Gesellschaft für Medizinische Ausbildung (GMA)

ISSN 2366-5017

IT-Unterstützung der Notfall-Fernlehre als Reaktion auf COVID-19

Kurzbeitrag IT-Support

  • corresponding author Christian Bruns - Otto-von-Guericke-Universität Magdeburg, Institut für Biometrie und Medizinische Informatik, Magdeburg, Deutschland; Otto-von-Guericke-Universität Magdeburg, Zentrum für Datenintegration, Magdeburg, Deutschland
  • Tim Herrmann - Otto-von-Guericke-Universität Magdeburg, Institut für Biometrie und Medizinische Informatik, Magdeburg, Deutschland; Otto-von-Guericke-Universität Magdeburg, Zentrum für Datenintegration, Magdeburg, Deutschland
  • Martin Böckmann-Barthel - Otto-von-Guericke-Universität Magdeburg, Abteilung für Experimentelle Audiologie, Magdeburg, Deutschland
  • Hermann-Josef Rothkötter - Otto-von-Guericke-Universität Magdeburg, Institut für Anatomie, Magdeburg, Deutschland
  • Johannes Bernarding - Otto-von-Guericke-Universität Magdeburg, Institut für Biometrie und Medizinische Informatik, Magdeburg, Deutschland; Otto-von-Guericke-Universität Magdeburg, Zentrum für Datenintegration, Magdeburg, Deutschland
  • Markus Plaumann - Otto-von-Guericke-Universität Magdeburg, Institut für Biometrie und Medizinische Informatik, Magdeburg, Deutschland

GMS J Med Educ 2021;38(1):Doc16

doi: 10.3205/zma001412, urn:nbn:de:0183-zma0014125

Dieses ist die deutsche Version des Artikels.
Die englische Version finden Sie unter: http://www.egms.de/en/journals/zma/2021-38/zma001412.shtml

Eingereicht: 28. Juli 2020
Überarbeitet: 15. Oktober 2020
Angenommen: 24. November 2020
Veröffentlicht: 28. Januar 2021

© 2021 Bruns et al.
Dieser Artikel ist ein Open-Access-Artikel und steht unter den Lizenzbedingungen der Creative Commons Attribution 4.0 License (Namensnennung).

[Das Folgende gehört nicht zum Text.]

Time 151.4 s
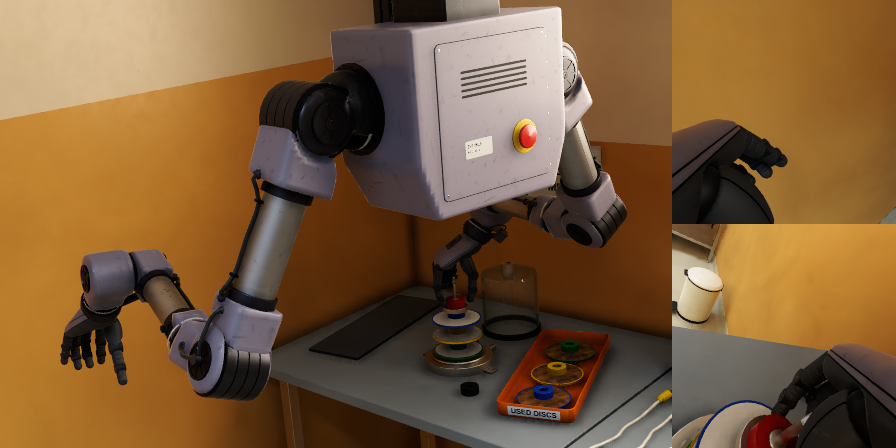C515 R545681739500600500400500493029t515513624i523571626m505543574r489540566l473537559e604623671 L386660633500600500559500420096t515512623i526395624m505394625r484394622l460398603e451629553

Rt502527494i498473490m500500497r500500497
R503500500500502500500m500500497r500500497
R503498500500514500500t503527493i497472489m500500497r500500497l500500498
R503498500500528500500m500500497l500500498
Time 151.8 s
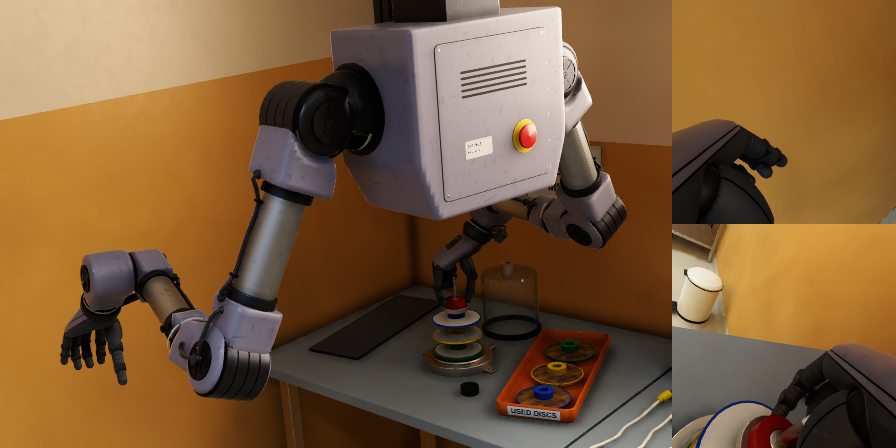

Lizenz-Angaben siehe http://creativecommons.org/licenses/by/4.0/.


Zusammenfassung

Hintergrund: Die Covid-19-Pandemie traf das deutsche Bildungssystem unerwartet und zwang dessen Universitäten, auf „Emergency Remote Teaching“ (ERT) umzustellen. Das Datenintegrationszentrum (DIZ) des Universitätsklinikums Magdeburg und das Institut für Biometrie und Medizinische Informatik (IBMI) haben auf Grundlage bestehender Strukturen ein Konzept entwickelt, das von der Medizinischen Fakultät der Otto-von-Guericke-Universität schnell umgesetzt und genutzt werden konnte. Im Mittelpunkt dieses Manuskripts steht die IT-Unterstützung der Dozierenden, die es diesen ermöglicht, sich auf die Lehre zu konzentrieren, wobei den Autoren bewusst ist, dass dies nur einen kleinen Teil des gesamten Problems abdeckt. Außerdem ist dieses Manuskript unter dem Bewusstsein verfasst, dass die ERT einen gut strukturierten Präsenzunterricht niemals ersetzen kann.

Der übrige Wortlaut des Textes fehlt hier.